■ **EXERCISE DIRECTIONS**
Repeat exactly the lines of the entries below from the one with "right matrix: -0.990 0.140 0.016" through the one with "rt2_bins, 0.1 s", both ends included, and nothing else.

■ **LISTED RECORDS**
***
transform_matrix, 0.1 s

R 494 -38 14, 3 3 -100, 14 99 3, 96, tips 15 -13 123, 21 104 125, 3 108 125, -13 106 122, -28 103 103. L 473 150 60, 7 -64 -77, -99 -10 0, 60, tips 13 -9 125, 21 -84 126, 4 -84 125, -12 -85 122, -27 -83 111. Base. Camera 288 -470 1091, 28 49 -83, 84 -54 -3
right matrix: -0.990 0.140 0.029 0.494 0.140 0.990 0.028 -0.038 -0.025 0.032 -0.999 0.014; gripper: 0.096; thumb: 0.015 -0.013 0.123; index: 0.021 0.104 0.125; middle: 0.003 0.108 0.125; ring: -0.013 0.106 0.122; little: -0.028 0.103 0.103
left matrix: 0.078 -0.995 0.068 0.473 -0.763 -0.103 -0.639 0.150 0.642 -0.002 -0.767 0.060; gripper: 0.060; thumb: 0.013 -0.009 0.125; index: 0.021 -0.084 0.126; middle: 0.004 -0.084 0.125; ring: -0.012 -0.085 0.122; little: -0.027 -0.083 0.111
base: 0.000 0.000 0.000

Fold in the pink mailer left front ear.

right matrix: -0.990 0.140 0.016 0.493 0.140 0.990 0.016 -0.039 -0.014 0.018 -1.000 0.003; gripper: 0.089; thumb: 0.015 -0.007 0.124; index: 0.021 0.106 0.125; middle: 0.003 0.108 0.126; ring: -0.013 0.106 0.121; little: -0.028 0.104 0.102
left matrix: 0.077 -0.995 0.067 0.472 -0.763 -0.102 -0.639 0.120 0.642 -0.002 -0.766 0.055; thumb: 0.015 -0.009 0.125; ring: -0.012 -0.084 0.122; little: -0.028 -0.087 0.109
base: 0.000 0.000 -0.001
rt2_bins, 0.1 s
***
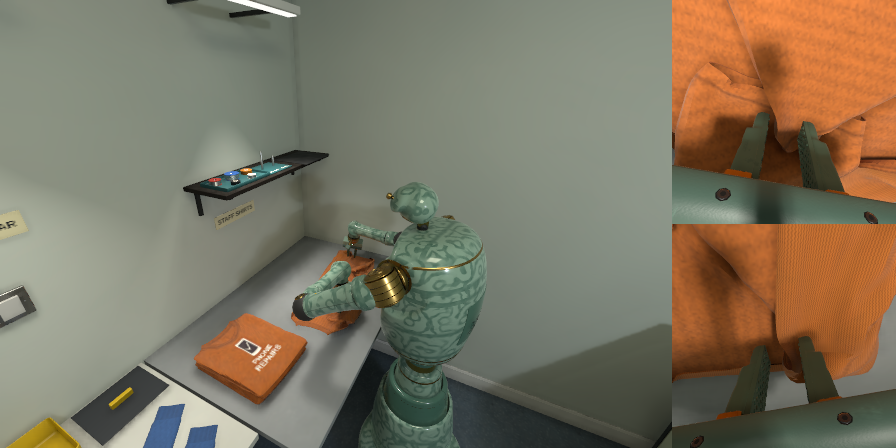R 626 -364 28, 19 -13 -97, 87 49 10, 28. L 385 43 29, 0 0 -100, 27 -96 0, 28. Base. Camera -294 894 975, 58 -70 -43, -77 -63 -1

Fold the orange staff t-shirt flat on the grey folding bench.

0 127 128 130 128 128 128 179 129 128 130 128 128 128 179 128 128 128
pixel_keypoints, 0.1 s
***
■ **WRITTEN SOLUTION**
right matrix: -0.990 0.140 0.016 0.493 0.140 0.990 0.016 -0.039 -0.014 0.018 -1.000 0.003; gripper: 0.089; thumb: 0.015 -0.007 0.124; index: 0.021 0.106 0.125; middle: 0.003 0.108 0.126; ring: -0.013 0.106 0.121; little: -0.028 0.104 0.102
left matrix: 0.077 -0.995 0.067 0.472 -0.763 -0.102 -0.639 0.120 0.642 -0.002 -0.766 0.055; thumb: 0.015 -0.009 0.125; ring: -0.012 -0.084 0.122; little: -0.028 -0.087 0.109
base: 0.000 0.000 -0.001
rt2_bins, 0.1 s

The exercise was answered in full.